St. Michael’s might not be so bad,
she thinks. It’s another charming resort town that probably needs help through Christmas. She can attend her father’s wedding and simply stay with him and Mavis in their new home. In January, she can try St. Bart’s, maybe, if she feels up to it. Then in the spring she might join Kyra and the landscape painter in Carmel. So there it is: An entire year of possibility. Adrienne feels better than she has since Fiona’s collapse. She feels clean and right-headed and warm, in her new sweater in front of the fire. Her heart is broken, but it will heal. That’s what hearts do.

And then, she feels a blast of cold air. The door opens and Mario walks in.

At first, Adrienne mistakes him for a late check-in: a handsome, dark-haired man in a black silk shirt, jeans, tweed blazer. Her newfound optimism blooms, because maybe what she needs is a mild flirtation to carry her even farther from her sadness. But as the man approaches, Adrienne’s mind whispers,
Mario. Is it him? No. Yes, it is. No. It is so. It’s him.

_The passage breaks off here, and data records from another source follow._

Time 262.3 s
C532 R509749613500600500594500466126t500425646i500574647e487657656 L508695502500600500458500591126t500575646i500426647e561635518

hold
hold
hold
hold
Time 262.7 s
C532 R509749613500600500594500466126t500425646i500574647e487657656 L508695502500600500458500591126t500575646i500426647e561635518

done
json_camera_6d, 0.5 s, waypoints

She stands perfectly still, her left hand wrapped around the now-cold mug of tea. She wonders if he’s heard about her poor showing at the Brant Point Grill. (She finally figured out that the cabbie who drove her home that night was the same one who had picked her up from the Subiacos’ first party, because she didn’t remember giving him her address, and yet she arrived home safely.) Maybe Mario is here to suggest AA. Or maybe he’s come to declare his love for her, and how will Adrienne feel about that? Will she be able, in the face of all her pain and rejection, to turn him down? She takes a shallow breath. Maybe he’s here to ask her again about working at his new restaurant, or to show her the piece that has finally been run in
Vanity Fair
(Adrienne has the issue at home but can’t bring herself to read it). Or maybe he’s just here to catch up because they had, after all, been friends. But his stride is purposeful and his black eyes are intent and Adrienne is petrified. She clenches the mug. He doesn’t try to kiss her or hug her; he doesn’t even greet her. But he does, with two swift words, cut the rope that ties Adrienne to the heavy load of her uncertainty. She’s finished waiting.

Mario’s voice is low and husky, barely audible over the crackling fire and the Andrea Bocelli.

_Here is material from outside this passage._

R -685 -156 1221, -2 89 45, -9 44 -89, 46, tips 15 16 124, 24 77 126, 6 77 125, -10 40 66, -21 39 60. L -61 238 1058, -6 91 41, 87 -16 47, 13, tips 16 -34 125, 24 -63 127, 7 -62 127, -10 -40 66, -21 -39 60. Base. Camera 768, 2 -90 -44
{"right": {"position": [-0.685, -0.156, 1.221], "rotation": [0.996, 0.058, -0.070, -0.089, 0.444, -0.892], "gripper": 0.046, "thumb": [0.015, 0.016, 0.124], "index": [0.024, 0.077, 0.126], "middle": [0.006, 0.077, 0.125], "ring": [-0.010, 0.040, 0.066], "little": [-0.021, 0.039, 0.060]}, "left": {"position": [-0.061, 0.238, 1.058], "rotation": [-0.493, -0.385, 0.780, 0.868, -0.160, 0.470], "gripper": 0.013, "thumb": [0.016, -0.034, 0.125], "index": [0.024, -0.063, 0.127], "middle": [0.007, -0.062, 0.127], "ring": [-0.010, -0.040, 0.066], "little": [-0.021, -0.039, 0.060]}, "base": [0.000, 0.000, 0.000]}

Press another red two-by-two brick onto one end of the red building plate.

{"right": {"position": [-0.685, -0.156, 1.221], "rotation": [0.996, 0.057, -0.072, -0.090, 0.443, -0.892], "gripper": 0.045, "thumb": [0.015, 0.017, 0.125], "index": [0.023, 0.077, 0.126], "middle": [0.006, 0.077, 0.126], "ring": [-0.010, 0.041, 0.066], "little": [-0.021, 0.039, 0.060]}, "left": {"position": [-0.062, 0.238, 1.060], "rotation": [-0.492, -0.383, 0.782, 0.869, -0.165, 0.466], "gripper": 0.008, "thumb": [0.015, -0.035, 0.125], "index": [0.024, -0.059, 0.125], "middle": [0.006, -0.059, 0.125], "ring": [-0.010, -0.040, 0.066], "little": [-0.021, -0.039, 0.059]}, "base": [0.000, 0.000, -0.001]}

“Thatcher’s back,” he says.

Fiona hasn’t been off the vent for more than an hour at a time since they got to the hospital, and when she does come off, the nurses have warned her not to talk—talking uses up too much oxygen. The corners of Fiona’s mouth are cracked and bleeding from all the times she’s been intubated. Her O
2
sats are very low, the new drug has failed; Fiona won’t be getting any better. The doctors suggested Thatcher call Fiona’s parents. They’re on their way. This is it—Thatcher knows it and Fiona knows it and yet neither of them can speak.